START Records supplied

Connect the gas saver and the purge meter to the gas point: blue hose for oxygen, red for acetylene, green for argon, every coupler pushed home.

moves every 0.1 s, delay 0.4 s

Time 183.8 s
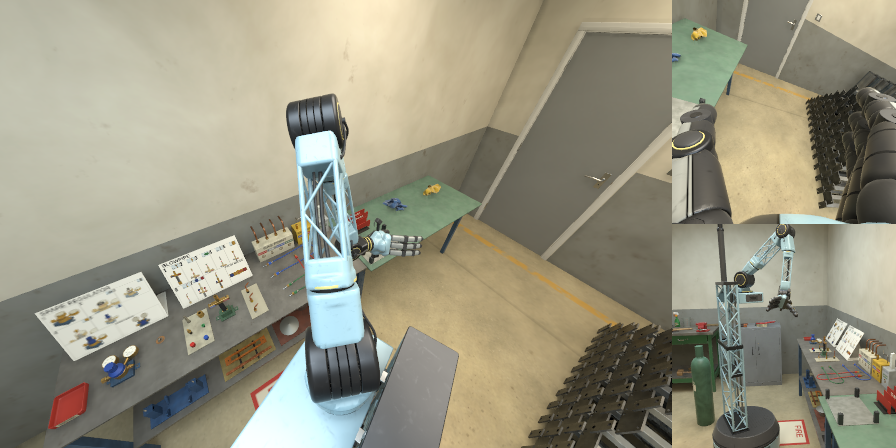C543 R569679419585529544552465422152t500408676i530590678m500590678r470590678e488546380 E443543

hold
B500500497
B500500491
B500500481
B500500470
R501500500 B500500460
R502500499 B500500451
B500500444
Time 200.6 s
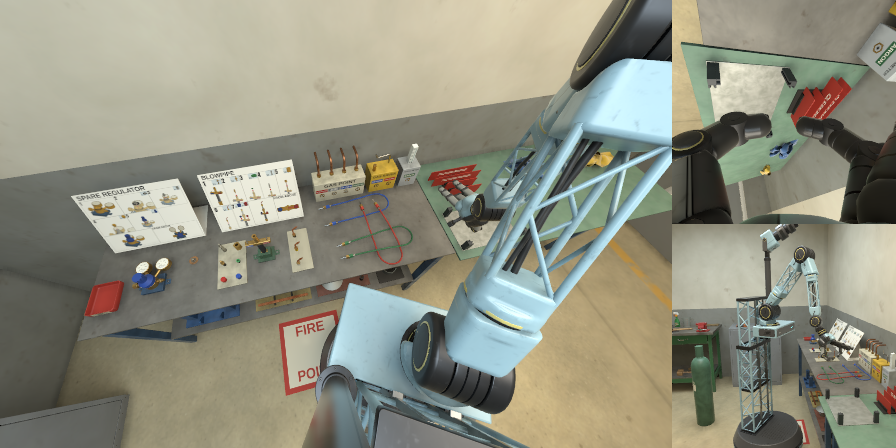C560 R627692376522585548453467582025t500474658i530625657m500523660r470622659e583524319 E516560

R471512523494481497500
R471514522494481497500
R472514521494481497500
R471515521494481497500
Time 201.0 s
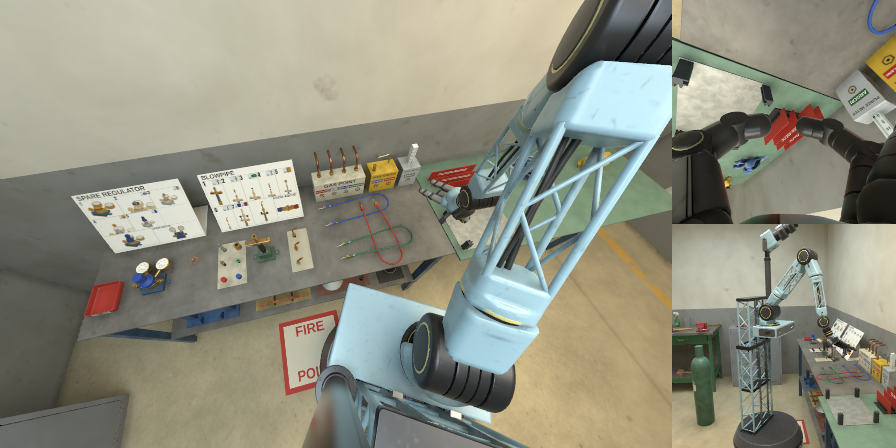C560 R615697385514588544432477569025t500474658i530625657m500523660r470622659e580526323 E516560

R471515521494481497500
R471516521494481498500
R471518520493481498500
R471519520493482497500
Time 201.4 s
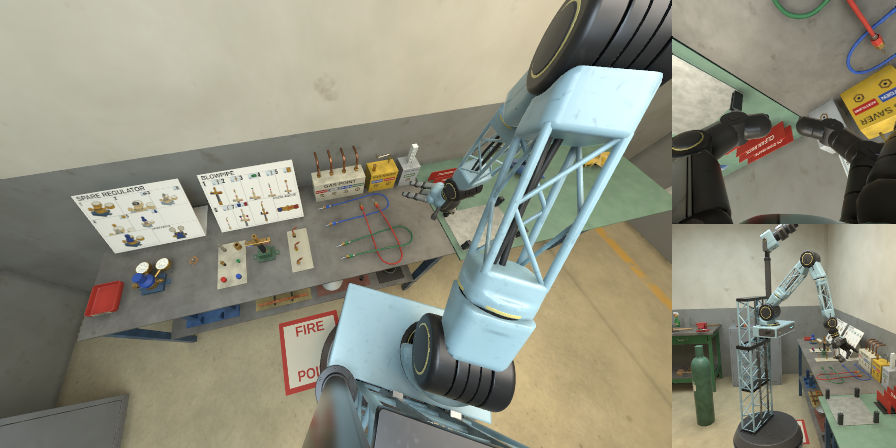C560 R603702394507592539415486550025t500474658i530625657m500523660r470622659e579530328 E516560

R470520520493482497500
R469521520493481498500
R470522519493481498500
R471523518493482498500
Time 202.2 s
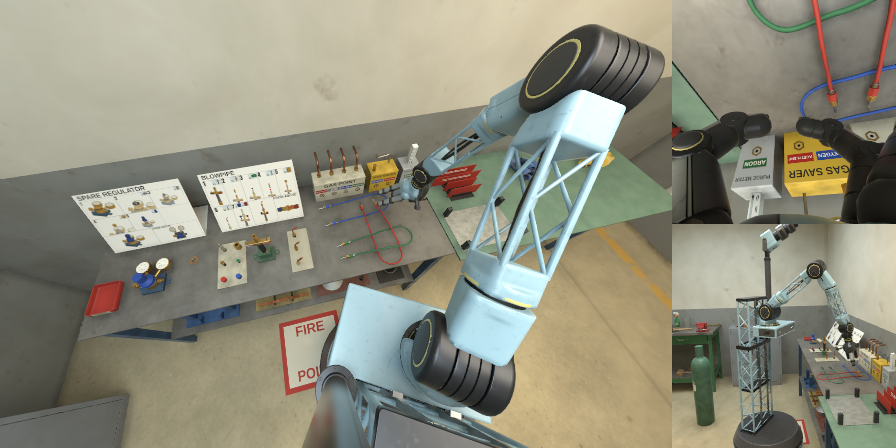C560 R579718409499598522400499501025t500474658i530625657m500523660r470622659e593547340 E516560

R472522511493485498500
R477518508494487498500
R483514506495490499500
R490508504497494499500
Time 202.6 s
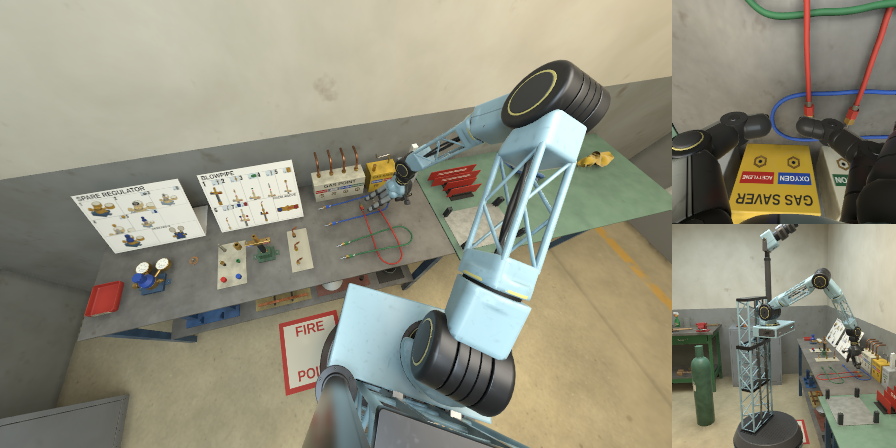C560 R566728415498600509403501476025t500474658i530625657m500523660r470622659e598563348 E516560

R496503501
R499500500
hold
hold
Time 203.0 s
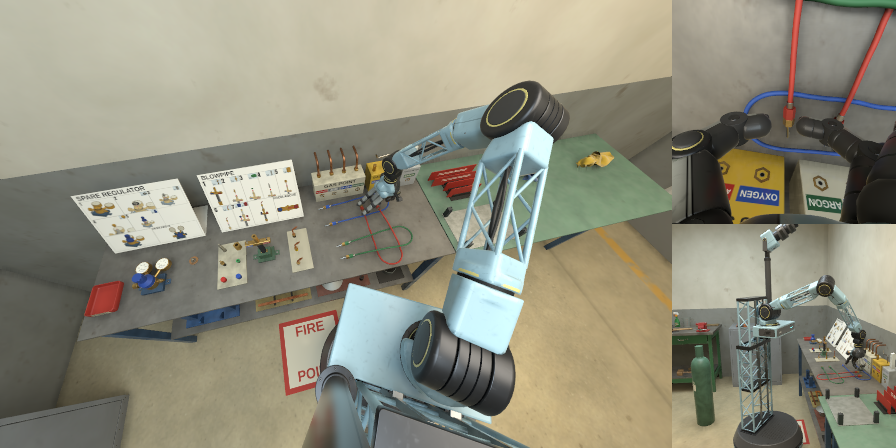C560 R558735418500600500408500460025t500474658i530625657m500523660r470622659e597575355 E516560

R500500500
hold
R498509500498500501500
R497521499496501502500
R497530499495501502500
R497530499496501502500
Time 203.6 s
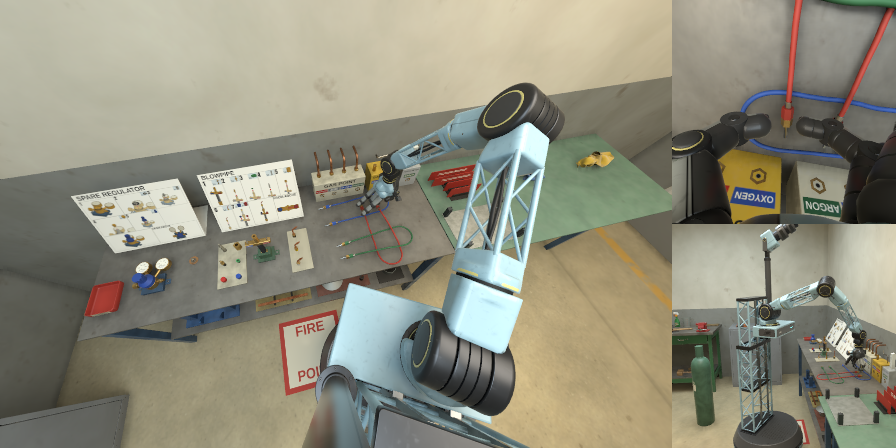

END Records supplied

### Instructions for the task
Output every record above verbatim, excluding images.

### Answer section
Connect the gas saver and the purge meter to the gas point: blue hose for oxygen, red for acetylene, green for argon, every coupler pushed home.

moves every 0.1 s, delay 0.4 s

Time 183.8 s
C543 R569679419585529544552465422152t500408676i530590678m500590678r470590678e488546380 E443543

hold
B500500497
B500500491
B500500481
B500500470
R501500500 B500500460
R502500499 B500500451
B500500444
Time 200.6 s
C560 R627692376522585548453467582025t500474658i530625657m500523660r470622659e583524319 E516560

R471512523494481497500
R471514522494481497500
R472514521494481497500
R471515521494481497500
Time 201.0 s
C560 R615697385514588544432477569025t500474658i530625657m500523660r470622659e580526323 E516560

R471515521494481497500
R471516521494481498500
R471518520493481498500
R471519520493482497500
Time 201.4 s
C560 R603702394507592539415486550025t500474658i530625657m500523660r470622659e579530328 E516560

R470520520493482497500
R469521520493481498500
R470522519493481498500
R471523518493482498500
Time 202.2 s
C560 R579718409499598522400499501025t500474658i530625657m500523660r470622659e593547340 E516560

R472522511493485498500
R477518508494487498500
R483514506495490499500
R490508504497494499500
Time 202.6 s
C560 R566728415498600509403501476025t500474658i530625657m500523660r470622659e598563348 E516560

R496503501
R499500500
hold
hold
Time 203.0 s
C560 R558735418500600500408500460025t500474658i530625657m500523660r470622659e597575355 E516560

R500500500
hold
R498509500498500501500
R497521499496501502500
R497530499495501502500
R497530499496501502500
Time 203.6 s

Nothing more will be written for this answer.